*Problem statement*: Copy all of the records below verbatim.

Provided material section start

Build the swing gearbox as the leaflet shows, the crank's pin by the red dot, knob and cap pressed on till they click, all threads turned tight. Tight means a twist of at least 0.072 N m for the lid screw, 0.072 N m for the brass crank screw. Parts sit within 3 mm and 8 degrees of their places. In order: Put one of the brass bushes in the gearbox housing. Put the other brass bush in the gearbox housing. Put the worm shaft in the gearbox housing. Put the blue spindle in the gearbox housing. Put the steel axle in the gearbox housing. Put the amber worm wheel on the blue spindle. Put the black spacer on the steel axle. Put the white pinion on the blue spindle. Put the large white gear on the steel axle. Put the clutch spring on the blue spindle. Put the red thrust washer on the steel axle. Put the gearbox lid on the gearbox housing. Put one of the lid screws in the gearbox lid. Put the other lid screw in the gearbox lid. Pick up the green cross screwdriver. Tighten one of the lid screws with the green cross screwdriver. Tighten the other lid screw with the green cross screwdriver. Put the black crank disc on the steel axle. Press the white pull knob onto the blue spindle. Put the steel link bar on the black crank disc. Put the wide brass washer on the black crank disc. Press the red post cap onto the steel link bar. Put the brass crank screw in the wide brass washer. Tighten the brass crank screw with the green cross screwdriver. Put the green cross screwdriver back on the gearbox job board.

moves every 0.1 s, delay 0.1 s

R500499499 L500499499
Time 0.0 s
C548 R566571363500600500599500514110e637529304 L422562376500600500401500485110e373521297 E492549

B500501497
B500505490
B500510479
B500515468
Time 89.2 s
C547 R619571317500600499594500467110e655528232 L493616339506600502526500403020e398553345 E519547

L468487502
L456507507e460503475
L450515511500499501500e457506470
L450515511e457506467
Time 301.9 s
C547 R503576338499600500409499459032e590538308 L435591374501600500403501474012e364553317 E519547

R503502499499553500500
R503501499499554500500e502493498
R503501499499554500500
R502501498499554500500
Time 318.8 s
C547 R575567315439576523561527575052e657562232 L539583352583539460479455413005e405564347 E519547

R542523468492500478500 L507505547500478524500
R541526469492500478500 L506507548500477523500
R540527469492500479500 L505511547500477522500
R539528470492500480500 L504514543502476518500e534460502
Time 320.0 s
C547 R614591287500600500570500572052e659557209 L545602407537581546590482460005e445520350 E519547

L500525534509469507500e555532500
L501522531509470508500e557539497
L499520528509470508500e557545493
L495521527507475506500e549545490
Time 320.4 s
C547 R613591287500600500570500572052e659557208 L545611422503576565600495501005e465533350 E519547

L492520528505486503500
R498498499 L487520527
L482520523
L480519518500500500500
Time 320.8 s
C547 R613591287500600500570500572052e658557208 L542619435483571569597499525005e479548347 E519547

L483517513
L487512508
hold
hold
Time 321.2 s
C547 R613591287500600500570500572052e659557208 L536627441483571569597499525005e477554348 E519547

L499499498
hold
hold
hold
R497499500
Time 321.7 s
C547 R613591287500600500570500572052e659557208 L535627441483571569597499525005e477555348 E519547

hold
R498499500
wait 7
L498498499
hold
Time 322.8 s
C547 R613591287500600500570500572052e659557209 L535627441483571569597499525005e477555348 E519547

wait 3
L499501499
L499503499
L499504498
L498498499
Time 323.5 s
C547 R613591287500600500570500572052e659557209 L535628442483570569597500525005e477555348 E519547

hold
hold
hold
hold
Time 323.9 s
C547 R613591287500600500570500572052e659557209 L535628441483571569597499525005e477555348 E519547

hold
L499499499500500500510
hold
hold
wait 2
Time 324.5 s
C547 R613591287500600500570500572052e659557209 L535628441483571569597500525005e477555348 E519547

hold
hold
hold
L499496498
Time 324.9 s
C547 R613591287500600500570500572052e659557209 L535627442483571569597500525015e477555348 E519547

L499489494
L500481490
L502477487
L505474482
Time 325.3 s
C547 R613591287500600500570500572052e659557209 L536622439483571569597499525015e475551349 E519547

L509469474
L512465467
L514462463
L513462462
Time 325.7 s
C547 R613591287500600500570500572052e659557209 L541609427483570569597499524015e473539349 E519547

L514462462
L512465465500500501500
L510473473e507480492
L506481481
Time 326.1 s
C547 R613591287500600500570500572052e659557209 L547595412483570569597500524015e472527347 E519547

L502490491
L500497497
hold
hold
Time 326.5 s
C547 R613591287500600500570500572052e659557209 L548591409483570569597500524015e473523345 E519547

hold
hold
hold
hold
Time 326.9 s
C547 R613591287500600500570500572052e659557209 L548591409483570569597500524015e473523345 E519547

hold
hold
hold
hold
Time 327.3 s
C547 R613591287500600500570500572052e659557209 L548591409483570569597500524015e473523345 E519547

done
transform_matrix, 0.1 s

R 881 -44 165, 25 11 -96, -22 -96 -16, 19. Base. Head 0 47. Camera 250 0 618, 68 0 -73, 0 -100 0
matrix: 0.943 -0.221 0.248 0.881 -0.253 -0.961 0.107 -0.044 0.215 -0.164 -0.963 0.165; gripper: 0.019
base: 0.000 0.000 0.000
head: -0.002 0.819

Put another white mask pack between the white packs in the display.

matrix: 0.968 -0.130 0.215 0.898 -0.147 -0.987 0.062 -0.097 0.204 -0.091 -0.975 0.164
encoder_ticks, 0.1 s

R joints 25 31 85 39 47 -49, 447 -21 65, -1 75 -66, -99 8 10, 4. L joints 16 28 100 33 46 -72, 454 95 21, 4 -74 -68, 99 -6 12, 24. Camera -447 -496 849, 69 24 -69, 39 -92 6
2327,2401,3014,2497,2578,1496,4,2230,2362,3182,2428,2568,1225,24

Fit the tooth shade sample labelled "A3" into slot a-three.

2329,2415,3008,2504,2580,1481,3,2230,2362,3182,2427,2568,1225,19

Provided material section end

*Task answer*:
Build the swing gearbox as the leaflet shows, the crank's pin by the red dot, knob and cap pressed on till they click, all threads turned tight. Tight means a twist of at least 0.072 N m for the lid screw, 0.072 N m for the brass crank screw. Parts sit within 3 mm and 8 degrees of their places. In order: Put one of the brass bushes in the gearbox housing. Put the other brass bush in the gearbox housing. Put the worm shaft in the gearbox housing. Put the blue spindle in the gearbox housing. Put the steel axle in the gearbox housing. Put the amber worm wheel on the blue spindle. Put the black spacer on the steel axle. Put the white pinion on the blue spindle. Put the large white gear on the steel axle. Put the clutch spring on the blue spindle. Put the red thrust washer on the steel axle. Put the gearbox lid on the gearbox housing. Put one of the lid screws in the gearbox lid. Put the other lid screw in the gearbox lid. Pick up the green cross screwdriver. Tighten one of the lid screws with the green cross screwdriver. Tighten the other lid screw with the green cross screwdriver. Put the black crank disc on the steel axle. Press the white pull knob onto the blue spindle. Put the steel link bar on the black crank disc. Put the wide brass washer on the black crank disc. Press the red post cap onto the steel link bar. Put the brass crank screw in the wide brass washer. Tighten the brass crank screw with the green cross screwdriver. Put the green cross screwdriver back on the gearbox job board.

moves every 0.1 s, delay 0.1 s

R500499499 L500499499
Time 0.0 s
C548 R566571363500600500599500514110e637529304 L422562376500600500401500485110e373521297 E492549

B500501497
B500505490
B500510479
B500515468
Time 89.2 s
C547 R619571317500600499594500467110e655528232 L493616339506600502526500403020e398553345 E519547

L468487502
L456507507e460503475
L450515511500499501500e457506470
L450515511e457506467
Time 301.9 s
C547 R503576338499600500409499459032e590538308 L435591374501600500403501474012e364553317 E519547

R503502499499553500500
R503501499499554500500e502493498
R503501499499554500500
R502501498499554500500
Time 318.8 s
C547 R575567315439576523561527575052e657562232 L539583352583539460479455413005e405564347 E519547

R542523468492500478500 L507505547500478524500
R541526469492500478500 L506507548500477523500
R540527469492500479500 L505511547500477522500
R539528470492500480500 L504514543502476518500e534460502
Time 320.0 s
C547 R614591287500600500570500572052e659557209 L545602407537581546590482460005e445520350 E519547

L500525534509469507500e555532500
L501522531509470508500e557539497
L499520528509470508500e557545493
L495521527507475506500e549545490
Time 320.4 s
C547 R613591287500600500570500572052e659557208 L545611422503576565600495501005e465533350 E519547

L492520528505486503500
R498498499 L487520527
L482520523
L480519518500500500500
Time 320.8 s
C547 R613591287500600500570500572052e658557208 L542619435483571569597499525005e479548347 E519547

L483517513
L487512508
hold
hold
Time 321.2 s
C547 R613591287500600500570500572052e659557208 L536627441483571569597499525005e477554348 E519547

L499499498
hold
hold
hold
R497499500
Time 321.7 s
C547 R613591287500600500570500572052e659557208 L535627441483571569597499525005e477555348 E519547

hold
R498499500
wait 7
L498498499
hold
Time 322.8 s
C547 R613591287500600500570500572052e659557209 L535627441483571569597499525005e477555348 E519547

wait 3
L499501499
L499503499
L499504498
L498498499
Time 323.5 s
C547 R613591287500600500570500572052e659557209 L535628442483570569597500525005e477555348 E519547

hold
hold
hold
hold
Time 323.9 s
C547 R613591287500600500570500572052e659557209 L535628441483571569597499525005e477555348 E519547

hold
L499499499500500500510
hold
hold
wait 2
Time 324.5 s
C547 R613591287500600500570500572052e659557209 L535628441483571569597500525005e477555348 E519547

hold
hold
hold
L499496498
Time 324.9 s
C547 R613591287500600500570500572052e659557209 L535627442483571569597500525015e477555348 E519547

L499489494
L500481490
L502477487
L505474482
Time 325.3 s
C547 R613591287500600500570500572052e659557209 L536622439483571569597499525015e475551349 E519547

L509469474
L512465467
L514462463
L513462462
Time 325.7 s
C547 R613591287500600500570500572052e659557209 L541609427483570569597499524015e473539349 E519547

L514462462
L512465465500500501500
L510473473e507480492
L506481481
Time 326.1 s
C547 R613591287500600500570500572052e659557209 L547595412483570569597500524015e472527347 E519547

L502490491
L500497497
hold
hold
Time 326.5 s
C547 R613591287500600500570500572052e659557209 L548591409483570569597500524015e473523345 E519547

hold
hold
hold
hold
Time 326.9 s
C547 R613591287500600500570500572052e659557209 L548591409483570569597500524015e473523345 E519547

hold
hold
hold
hold
Time 327.3 s
C547 R613591287500600500570500572052e659557209 L548591409483570569597500524015e473523345 E519547

done
transform_matrix, 0.1 s

R 881 -44 165, 25 11 -96, -22 -96 -16, 19. Base. Head 0 47. Camera 250 0 618, 68 0 -73, 0 -100 0
matrix: 0.943 -0.221 0.248 0.881 -0.253 -0.961 0.107 -0.044 0.215 -0.164 -0.963 0.165; gripper: 0.019
base: 0.000 0.000 0.000
head: -0.002 0.819

Put another white mask pack between the white packs in the display.

matrix: 0.968 -0.130 0.215 0.898 -0.147 -0.987 0.062 -0.097 0.204 -0.091 -0.975 0.164
encoder_ticks, 0.1 s

R joints 25 31 85 39 47 -49, 447 -21 65, -1 75 -66, -99 8 10, 4. L joints 16 28 100 33 46 -72, 454 95 21, 4 -74 -68, 99 -6 12, 24. Camera -447 -496 849, 69 24 -69, 39 -92 6
2327,2401,3014,2497,2578,1496,4,2230,2362,3182,2428,2568,1225,24

Fit the tooth shade sample labelled "A3" into slot a-three.

2329,2415,3008,2504,2580,1481,3,2230,2362,3182,2427,2568,1225,19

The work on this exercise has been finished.